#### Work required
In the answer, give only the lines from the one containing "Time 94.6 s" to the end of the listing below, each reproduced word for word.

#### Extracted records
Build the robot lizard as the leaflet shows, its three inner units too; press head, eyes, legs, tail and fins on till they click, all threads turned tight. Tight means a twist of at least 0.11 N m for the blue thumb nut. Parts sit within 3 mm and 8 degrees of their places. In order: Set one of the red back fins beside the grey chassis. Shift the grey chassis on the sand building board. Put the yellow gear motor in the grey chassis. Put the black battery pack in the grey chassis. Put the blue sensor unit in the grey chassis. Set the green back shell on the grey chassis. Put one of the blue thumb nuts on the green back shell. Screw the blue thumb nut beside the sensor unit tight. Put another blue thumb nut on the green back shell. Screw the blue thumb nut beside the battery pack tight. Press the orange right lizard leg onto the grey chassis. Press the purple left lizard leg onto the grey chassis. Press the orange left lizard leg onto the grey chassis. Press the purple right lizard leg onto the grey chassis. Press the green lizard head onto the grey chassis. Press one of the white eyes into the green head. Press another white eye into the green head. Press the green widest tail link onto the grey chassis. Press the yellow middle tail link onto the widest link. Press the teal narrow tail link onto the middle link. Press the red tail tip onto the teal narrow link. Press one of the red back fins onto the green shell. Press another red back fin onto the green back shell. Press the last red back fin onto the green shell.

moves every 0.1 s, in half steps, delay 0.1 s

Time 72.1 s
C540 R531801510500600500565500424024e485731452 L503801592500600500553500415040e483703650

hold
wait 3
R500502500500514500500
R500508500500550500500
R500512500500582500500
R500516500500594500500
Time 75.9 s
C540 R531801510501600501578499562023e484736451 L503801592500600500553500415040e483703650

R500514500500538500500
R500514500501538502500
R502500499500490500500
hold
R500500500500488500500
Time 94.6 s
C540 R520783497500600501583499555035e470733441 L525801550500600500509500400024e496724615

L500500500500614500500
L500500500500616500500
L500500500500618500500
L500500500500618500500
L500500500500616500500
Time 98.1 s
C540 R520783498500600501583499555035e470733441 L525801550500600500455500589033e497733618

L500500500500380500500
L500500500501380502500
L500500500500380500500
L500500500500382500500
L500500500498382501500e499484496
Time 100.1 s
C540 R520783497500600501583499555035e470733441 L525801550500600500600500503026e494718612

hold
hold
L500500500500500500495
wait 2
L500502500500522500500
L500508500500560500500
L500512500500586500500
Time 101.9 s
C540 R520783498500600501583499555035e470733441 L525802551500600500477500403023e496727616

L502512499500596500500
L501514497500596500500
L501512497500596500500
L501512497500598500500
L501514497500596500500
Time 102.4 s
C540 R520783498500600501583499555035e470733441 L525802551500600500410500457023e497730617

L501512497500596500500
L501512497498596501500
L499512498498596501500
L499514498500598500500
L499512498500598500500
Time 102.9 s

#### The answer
Time 94.6 s
C540 R520783497500600501583499555035e470733441 L525801550500600500509500400024e496724615

L500500500500614500500
L500500500500616500500
L500500500500618500500
L500500500500618500500
L500500500500616500500
Time 98.1 s
C540 R520783498500600501583499555035e470733441 L525801550500600500455500589033e497733618

L500500500500380500500
L500500500501380502500
L500500500500380500500
L500500500500382500500
L500500500498382501500e499484496
Time 100.1 s
C540 R520783497500600501583499555035e470733441 L525801550500600500600500503026e494718612

hold
hold
L500500500500500500495
wait 2
L500502500500522500500
L500508500500560500500
L500512500500586500500
Time 101.9 s
C540 R520783498500600501583499555035e470733441 L525802551500600500477500403023e496727616

L502512499500596500500
L501514497500596500500
L501512497500596500500
L501512497500598500500
L501514497500596500500
Time 102.4 s
C540 R520783498500600501583499555035e470733441 L525802551500600500410500457023e497730617

L501512497500596500500
L501512497498596501500
L499512498498596501500
L499514498500598500500
L499512498500598500500
Time 102.9 s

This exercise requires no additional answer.